We're told that X cannot = 0. We're asked if |X| < 1. This is a YES/NO question.

Fact 1: X/|X| < X

This inequality requires a thorough examination of the possibilities.

X CANNOT = 1 since 1/|1| is NOT < 1

X can be ANY number > 1 though

If X = 2....
2/|2| < 2
And the answer to the question is NO.

X CANNOT be a positive fraction...

If X = 1/2
(1/2)/|1/2| = 1 which is NOT < 1/2

X could be ANY negative fraction though

If X = -1/2
(-1/2)/|-1/2| = -1 which IS < -1/2
And the answer to the question is YES.

X CANNOT be -1 since -1/|-1| is NOT < -1

X CANNOT be < -1...

X = -2
(-2)/|-2| = -1 which is NOT < -2

According to all of this data, the possibilities are X > 1 or -1 < X < 0
Fact 1 is INSUFFICIENT

Fact 2: |X|> X

Here, we know that X can be ANY negative, but CANNOT be positive.

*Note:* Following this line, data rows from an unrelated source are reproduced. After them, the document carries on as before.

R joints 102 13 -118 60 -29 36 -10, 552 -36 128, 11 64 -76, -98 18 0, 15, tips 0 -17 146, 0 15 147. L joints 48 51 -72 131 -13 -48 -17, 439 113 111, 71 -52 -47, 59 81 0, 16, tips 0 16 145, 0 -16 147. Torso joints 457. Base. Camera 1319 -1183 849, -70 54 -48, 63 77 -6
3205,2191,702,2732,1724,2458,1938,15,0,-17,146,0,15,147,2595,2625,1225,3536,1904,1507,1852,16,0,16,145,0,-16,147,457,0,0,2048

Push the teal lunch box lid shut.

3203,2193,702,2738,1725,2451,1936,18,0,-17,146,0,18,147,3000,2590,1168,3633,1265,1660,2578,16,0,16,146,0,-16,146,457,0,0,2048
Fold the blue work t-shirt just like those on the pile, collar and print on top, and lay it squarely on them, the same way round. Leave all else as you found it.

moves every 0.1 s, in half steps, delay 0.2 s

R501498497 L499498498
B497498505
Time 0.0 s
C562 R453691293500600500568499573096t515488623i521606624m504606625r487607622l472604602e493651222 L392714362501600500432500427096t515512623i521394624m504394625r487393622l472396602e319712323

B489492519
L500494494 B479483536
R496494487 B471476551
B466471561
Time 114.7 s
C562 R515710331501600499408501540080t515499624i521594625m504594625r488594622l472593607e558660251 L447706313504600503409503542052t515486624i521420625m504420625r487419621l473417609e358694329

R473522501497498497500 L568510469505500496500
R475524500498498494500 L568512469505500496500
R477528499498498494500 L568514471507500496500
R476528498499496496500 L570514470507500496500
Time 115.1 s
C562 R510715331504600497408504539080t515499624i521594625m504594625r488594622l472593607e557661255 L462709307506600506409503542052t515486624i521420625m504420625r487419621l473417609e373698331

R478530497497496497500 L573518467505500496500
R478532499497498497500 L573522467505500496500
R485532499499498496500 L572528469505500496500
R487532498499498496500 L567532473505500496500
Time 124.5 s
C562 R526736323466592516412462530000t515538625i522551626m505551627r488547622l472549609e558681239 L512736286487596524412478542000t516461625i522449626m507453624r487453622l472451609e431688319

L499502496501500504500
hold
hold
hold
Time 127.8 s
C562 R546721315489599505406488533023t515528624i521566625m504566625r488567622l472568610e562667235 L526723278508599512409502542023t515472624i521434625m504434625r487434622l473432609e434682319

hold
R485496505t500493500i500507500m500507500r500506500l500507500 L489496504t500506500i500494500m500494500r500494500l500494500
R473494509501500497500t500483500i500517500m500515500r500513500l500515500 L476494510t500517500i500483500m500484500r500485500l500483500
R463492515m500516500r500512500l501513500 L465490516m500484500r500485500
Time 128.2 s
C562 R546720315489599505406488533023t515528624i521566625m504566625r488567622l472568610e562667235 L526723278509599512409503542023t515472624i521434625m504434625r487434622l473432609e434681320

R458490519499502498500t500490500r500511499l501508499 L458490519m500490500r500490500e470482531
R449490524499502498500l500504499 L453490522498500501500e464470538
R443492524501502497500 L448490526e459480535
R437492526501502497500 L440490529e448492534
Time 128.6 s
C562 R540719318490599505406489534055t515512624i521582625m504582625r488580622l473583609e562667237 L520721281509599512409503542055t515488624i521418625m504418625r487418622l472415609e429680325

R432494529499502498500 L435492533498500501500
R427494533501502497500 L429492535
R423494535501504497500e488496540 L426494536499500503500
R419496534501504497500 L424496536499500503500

If X = -1/2 then the answer to the question is YES (we did the work already in Fact 1)
If X = -2 then the answer to the question is NO
Fact 2 is INSUFFICIENT

Combining Facts, we have...
X > 1 or -1 < X < 0
AND
X MUST be negative

The ONLY possibilities that fit BOTH Facts ARE negative fractions. Thus the answer to the question will be ALWAYS YES.
Combined, SUFFICIENT

Final Answer:

GMAT assassins aren't born, they're made,
Rich

Thanks for your nice explanations. I am not clear on one issue though. As we can multiply an inequality by a variable only if we know its sign, how can we multiply both side of an inequality by an absolute value? Would you please explain..

An absolute value of a number cannot be negative (it's 0 or positive), and since we are given that x is not 0, then |x| is positive only.

Hi All,

This DS question is built around some interesting Number Properties and patterns. If you can spot those patterns, then solving this problem should take considerably less time. This also looks like a question that can be beaten by TESTing VALUES.

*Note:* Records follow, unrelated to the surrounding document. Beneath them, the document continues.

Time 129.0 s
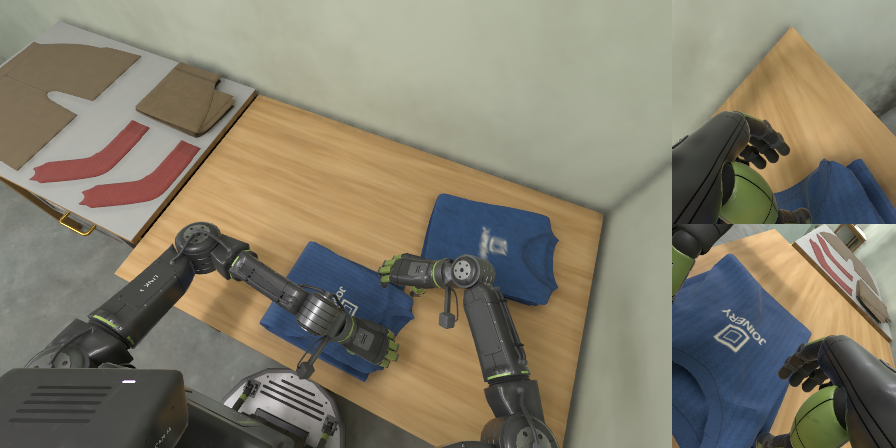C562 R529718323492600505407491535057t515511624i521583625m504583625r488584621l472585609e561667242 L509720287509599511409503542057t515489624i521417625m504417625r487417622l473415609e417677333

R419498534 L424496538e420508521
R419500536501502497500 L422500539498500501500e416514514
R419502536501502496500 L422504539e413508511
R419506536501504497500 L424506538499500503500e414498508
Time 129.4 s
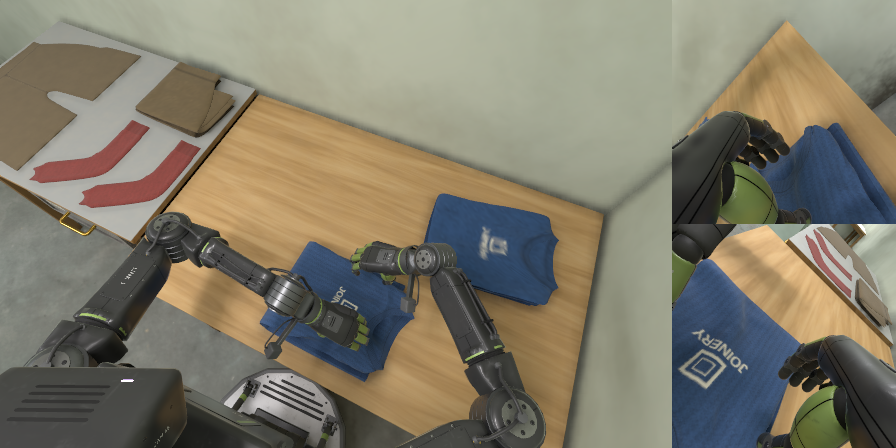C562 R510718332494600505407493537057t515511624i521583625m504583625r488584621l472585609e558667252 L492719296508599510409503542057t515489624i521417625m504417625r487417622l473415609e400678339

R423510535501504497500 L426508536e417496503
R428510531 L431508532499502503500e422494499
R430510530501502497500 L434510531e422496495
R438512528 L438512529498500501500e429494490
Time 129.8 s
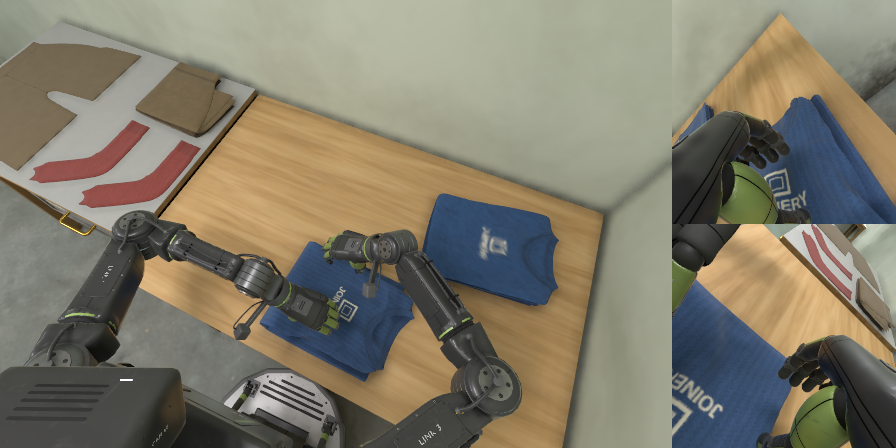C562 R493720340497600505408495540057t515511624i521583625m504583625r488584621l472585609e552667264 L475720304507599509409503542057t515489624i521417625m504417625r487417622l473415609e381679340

We're told that X CANNOT = 0. We're asked if |X| < 1. This is a YES/NO question.

Fact 1: X/|X| < X

Before TESTing VALUES, I want to note a pattern in this inequality:

X/|X| will either equal 1 (if X is positive) OR -1 (if X is negative). This will save us some time when it comes to TESTing VALUES, since there are many values of X that will NOT fit this information.

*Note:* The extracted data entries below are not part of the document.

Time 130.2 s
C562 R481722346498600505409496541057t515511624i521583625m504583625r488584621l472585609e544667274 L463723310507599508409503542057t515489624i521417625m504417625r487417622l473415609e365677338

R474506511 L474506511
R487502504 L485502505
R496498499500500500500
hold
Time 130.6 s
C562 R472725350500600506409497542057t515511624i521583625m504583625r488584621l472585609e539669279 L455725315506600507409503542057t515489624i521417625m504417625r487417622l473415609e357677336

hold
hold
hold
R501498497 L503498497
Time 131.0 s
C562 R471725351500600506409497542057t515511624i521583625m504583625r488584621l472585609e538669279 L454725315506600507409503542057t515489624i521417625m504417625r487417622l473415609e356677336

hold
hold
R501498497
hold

If X = 2, then the answer to the question is NO.

X cannot be 1, any positive fraction, 0, or any negative integer…..

So what's left to TEST….?

If X = -1/2, then the answer to the question is YES.
Fact 1 is INSUFFICIENT

Fact 2: |X| > X

This tells us that X CANNOT be positive or 0.

If X = -1, then the answer to the question is NO.
If X = -1/2, then the answer to the question is YES.
Fact 2 is INSUFFICIENT

Combined, we have deal with the "overlapping restrictions" that we noted in the two Facts:
X cannot be….anything positive, 0, or any negative integer.
X can ONLY BE negative fractions between 0 and -1.
ALL of those answers (e.g. -1/2, -.4, etc.) lead to a YES answer.
Combined SUFFICIENT.

Final Answer:

GMAT assassins aren't born, they're made,
Rich

I did mine a little differently.

If x ≠ 0, is |x| < 1?


Means: Is -1 < x < 1?

(1) \(\frac{x}{|x|}< x\)

x < |x|*x
If x is positive, then: \(\frac{x}{x} < |x|\) which is the same as \(1 < |x|\)
This means that \(-1 > x > 1\)

If x is negative, then: \(\frac{x}{x} > |x|\) which is the same as \(1 > |x|\)
This means that \(-1 < x < 1\) (we switch the direction of < to > because we divided by -1 to put |x| by itself).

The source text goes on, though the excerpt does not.